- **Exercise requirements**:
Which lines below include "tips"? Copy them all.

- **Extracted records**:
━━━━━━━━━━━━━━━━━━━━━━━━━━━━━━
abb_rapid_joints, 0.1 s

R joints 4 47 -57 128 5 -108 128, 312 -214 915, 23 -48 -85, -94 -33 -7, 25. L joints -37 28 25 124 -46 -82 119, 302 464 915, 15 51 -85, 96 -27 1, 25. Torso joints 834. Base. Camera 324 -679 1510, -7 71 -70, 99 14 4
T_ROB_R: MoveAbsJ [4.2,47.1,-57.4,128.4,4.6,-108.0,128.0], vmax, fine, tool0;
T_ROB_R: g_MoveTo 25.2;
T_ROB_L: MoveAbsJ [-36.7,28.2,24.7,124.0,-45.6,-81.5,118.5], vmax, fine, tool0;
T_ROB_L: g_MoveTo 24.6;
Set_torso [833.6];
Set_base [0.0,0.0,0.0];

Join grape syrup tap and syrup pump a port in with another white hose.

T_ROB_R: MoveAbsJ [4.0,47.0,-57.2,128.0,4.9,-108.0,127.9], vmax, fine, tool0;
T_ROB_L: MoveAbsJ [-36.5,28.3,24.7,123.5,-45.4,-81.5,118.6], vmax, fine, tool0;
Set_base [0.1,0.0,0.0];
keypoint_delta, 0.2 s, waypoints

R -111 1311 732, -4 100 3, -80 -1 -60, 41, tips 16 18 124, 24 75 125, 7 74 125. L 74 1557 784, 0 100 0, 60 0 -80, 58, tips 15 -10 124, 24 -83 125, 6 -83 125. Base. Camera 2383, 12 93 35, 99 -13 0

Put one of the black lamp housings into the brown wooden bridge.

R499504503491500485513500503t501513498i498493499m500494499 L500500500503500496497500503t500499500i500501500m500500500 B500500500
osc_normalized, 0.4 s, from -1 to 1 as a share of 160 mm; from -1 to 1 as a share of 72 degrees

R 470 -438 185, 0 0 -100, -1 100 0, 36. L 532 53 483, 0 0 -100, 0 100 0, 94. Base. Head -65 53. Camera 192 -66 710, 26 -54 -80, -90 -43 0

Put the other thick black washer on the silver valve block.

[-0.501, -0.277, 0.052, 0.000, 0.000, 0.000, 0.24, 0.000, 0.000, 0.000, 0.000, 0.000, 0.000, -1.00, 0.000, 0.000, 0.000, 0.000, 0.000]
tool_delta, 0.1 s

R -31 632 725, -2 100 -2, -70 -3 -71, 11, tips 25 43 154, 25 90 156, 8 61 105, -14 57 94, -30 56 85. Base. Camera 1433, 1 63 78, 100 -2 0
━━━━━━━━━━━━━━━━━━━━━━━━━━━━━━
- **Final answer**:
R -111 1311 732, -4 100 3, -80 -1 -60, 41, tips 16 18 124, 24 75 125, 7 74 125. L 74 1557 784, 0 100 0, 60 0 -80, 58, tips 15 -10 124, 24 -83 125, 6 -83 125. Base. Camera 2383, 12 93 35, 99 -13 0
R -31 632 725, -2 100 -2, -70 -3 -71, 11, tips 25 43 154, 25 90 156, 8 61 105, -14 57 94, -30 56 85. Base. Camera 1433, 1 63 78, 100 -2 0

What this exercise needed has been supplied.